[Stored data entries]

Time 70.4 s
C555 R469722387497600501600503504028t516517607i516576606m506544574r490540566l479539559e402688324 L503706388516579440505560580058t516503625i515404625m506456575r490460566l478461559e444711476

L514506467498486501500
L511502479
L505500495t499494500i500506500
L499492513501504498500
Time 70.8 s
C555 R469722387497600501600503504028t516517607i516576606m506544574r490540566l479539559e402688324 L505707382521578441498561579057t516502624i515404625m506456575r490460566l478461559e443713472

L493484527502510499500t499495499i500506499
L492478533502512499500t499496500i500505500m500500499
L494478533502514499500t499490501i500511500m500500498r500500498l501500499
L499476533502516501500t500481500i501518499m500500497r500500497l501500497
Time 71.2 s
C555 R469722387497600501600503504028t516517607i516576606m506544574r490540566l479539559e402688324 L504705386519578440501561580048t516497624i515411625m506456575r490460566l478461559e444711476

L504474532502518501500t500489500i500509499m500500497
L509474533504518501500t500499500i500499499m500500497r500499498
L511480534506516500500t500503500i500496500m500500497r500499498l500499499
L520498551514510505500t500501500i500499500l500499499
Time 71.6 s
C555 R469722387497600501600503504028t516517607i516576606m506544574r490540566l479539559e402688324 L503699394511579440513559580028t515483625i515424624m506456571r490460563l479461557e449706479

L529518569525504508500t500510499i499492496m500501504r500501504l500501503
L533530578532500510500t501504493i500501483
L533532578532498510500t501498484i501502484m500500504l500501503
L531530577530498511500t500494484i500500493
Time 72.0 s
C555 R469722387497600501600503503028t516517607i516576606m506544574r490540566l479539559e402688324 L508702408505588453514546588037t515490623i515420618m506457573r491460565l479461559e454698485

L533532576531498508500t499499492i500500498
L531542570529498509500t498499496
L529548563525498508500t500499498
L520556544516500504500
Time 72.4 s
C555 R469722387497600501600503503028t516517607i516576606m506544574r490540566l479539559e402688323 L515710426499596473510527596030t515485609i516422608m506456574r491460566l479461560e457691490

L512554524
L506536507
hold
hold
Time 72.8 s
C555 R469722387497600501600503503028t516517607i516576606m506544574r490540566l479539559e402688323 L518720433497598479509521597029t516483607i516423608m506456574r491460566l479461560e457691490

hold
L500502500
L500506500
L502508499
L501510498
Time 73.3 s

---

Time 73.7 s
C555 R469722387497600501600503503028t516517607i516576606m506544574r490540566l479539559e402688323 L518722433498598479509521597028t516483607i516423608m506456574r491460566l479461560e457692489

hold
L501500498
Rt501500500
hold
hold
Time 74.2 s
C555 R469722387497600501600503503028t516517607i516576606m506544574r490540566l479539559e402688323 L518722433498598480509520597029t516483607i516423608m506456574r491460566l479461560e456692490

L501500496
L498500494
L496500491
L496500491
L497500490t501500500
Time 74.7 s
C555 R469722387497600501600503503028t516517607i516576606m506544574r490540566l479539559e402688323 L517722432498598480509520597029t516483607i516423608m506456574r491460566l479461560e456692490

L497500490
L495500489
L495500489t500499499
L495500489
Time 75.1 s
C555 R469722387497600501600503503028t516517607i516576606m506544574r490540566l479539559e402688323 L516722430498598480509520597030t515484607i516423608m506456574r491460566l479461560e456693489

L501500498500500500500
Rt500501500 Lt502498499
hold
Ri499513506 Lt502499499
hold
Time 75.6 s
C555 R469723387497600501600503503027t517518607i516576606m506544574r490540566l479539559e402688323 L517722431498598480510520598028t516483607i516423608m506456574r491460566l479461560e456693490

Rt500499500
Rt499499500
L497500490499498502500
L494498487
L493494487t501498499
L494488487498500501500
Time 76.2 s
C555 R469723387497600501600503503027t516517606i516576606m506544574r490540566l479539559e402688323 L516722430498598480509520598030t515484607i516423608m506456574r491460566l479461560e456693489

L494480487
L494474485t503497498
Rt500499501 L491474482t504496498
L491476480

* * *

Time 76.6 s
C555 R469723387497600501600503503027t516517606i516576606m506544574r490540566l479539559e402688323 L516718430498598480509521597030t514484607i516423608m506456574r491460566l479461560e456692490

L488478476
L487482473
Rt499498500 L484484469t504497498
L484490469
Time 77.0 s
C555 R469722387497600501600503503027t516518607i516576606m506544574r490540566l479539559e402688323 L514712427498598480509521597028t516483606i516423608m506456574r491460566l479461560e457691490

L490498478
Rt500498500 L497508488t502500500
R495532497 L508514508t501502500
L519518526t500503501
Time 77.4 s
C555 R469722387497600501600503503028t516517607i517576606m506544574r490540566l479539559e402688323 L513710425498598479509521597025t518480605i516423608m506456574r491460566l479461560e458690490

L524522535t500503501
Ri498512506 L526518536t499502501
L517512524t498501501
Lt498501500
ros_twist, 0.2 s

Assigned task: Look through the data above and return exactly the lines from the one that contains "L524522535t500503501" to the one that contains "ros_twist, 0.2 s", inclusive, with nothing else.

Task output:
L524522535t500503501
Ri498512506 L526518536t499502501
L517512524t498501501
Lt498501500
ros_twist, 0.2 s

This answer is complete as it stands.